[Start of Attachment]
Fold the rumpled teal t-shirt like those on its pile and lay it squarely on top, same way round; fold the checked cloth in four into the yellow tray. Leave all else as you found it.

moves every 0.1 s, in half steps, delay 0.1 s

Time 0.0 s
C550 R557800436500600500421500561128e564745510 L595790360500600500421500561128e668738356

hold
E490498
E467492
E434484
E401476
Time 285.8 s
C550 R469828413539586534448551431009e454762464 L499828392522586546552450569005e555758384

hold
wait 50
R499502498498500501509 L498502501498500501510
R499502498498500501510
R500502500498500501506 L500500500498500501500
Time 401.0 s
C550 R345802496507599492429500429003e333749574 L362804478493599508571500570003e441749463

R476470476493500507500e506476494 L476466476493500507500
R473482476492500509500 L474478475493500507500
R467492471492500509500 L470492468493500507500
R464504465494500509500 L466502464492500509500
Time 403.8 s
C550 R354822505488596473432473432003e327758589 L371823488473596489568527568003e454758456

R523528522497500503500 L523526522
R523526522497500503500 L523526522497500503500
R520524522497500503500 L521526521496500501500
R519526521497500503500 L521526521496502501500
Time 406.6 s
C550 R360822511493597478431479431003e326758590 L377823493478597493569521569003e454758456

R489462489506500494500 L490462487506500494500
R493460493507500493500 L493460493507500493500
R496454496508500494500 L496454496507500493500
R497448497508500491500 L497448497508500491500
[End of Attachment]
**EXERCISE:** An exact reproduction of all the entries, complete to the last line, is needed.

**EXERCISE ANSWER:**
Fold the rumpled teal t-shirt like those on its pile and lay it squarely on top, same way round; fold the checked cloth in four into the yellow tray. Leave all else as you found it.

moves every 0.1 s, in half steps, delay 0.1 s

Time 0.0 s
C550 R557800436500600500421500561128e564745510 L595790360500600500421500561128e668738356

hold
E490498
E467492
E434484
E401476
Time 285.8 s
C550 R469828413539586534448551431009e454762464 L499828392522586546552450569005e555758384

hold
wait 50
R499502498498500501509 L498502501498500501510
R499502498498500501510
R500502500498500501506 L500500500498500501500
Time 401.0 s
C550 R345802496507599492429500429003e333749574 L362804478493599508571500570003e441749463

R476470476493500507500e506476494 L476466476493500507500
R473482476492500509500 L474478475493500507500
R467492471492500509500 L470492468493500507500
R464504465494500509500 L466502464492500509500
Time 403.8 s
C550 R354822505488596473432473432003e327758589 L371823488473596489568527568003e454758456

R523528522497500503500 L523526522
R523526522497500503500 L523526522497500503500
R520524522497500503500 L521526521496500501500
R519526521497500503500 L521526521496502501500
Time 406.6 s
C550 R360822511493597478431479431003e326758590 L377823493478597493569521569003e454758456

R489462489506500494500 L490462487506500494500
R493460493507500493500 L493460493507500493500
R496454496508500494500 L496454496507500493500
R497448497508500491500 L497448497508500491500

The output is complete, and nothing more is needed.